By definition leg fracture tibia and fibula concern.
Frequency is not correlated with the age and osteoporosis
Cutaneous opening exists in 25% of cases
Stress fractures occur on normal bone, without significant trauma by repetitive biasing mechanism
A- type fracture:
– Type A: simple fracture
– Type B: wedge fracture with third fragment in butterfly wing
– Type C: complex fracture, comminuted
B- Moving the divide:
– Angular: varus-valgus and flexion-recurvatum
– Translational or bayonet
– By shortening
C- Open fracture:
CLASSIFICATION AND CAUCHOIX DUPARC:
Type I: Opening puncture or small extent without peeling or contusion of the adjacent skin sutured after trimming without tension.
Type II: Wound with risk of secondary necrosis after suture: peel or skin contusion; suture on after trimming.
Type III: Loss of non suturable skin defect after debridement.
Type IIIA: Loss of limited substance, healthy surrounding tissue -> directed healing possible.
Type IIIIB: Loss of extended substance, peeled or surrounding tissue contused -> directed healing impossible.

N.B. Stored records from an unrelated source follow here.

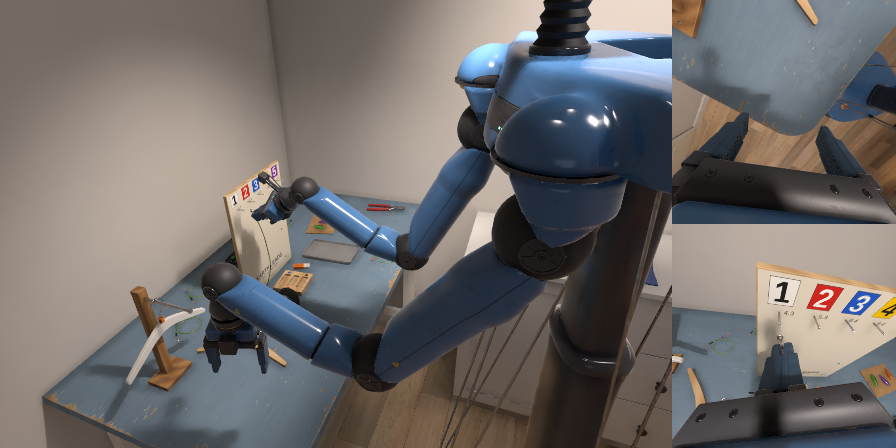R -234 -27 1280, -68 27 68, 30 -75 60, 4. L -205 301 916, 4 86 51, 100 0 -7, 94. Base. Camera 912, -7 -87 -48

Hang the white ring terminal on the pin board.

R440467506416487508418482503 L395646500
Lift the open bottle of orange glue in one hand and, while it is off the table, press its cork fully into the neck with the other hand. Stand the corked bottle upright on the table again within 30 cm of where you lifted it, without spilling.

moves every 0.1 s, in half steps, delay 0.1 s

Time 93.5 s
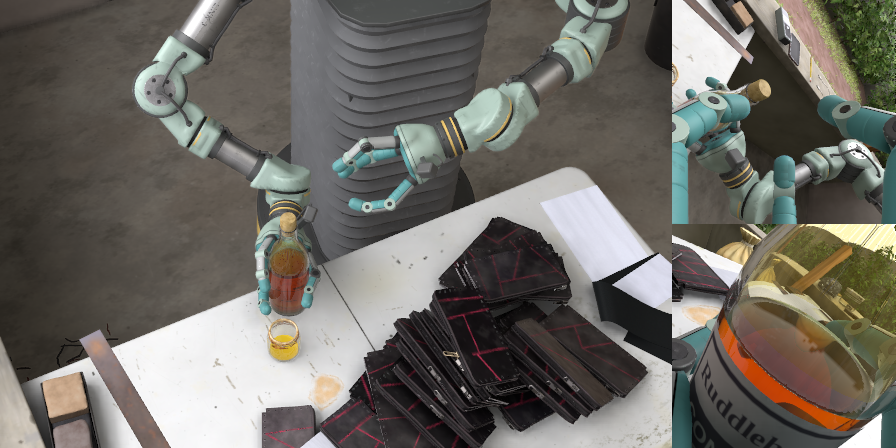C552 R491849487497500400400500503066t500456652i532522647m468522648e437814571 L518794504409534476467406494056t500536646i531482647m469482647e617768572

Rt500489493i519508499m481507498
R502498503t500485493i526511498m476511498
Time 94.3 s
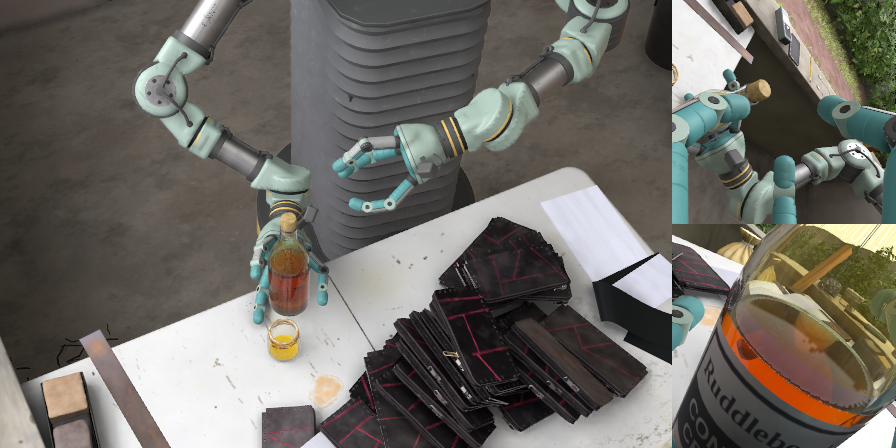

Nonunion: nonunion beyond 6 months
– Hypertrophic nonunion in bellbottoms
– Atrophic nonunion in candy
– Suppurative pseudarthrosis (nonunion + chronic osteitis)
– Theoretical term consolidation
– Indications of conservative treatment are:
* Non-displaced fracture and stable
* Fracture young child
– The intramedullary nailing is the best treatment for closed fractures
– Supports open fracture:
MANAGEMENT OF OPEN FRACTURES:
* EMERGENCY: antibiprophylaxie preventing tetanus + + removal of foreign bodies and wash with saline + dressing antiseptic and limb alignment in a knee-ankle-pedal brace.
* BLOCK IN:
– First time -> trimming and washing
– Second time -> fracture fixation
* Stage I and II: intramedullary nailing
* Stage III: external fixator or amputation (ischemia).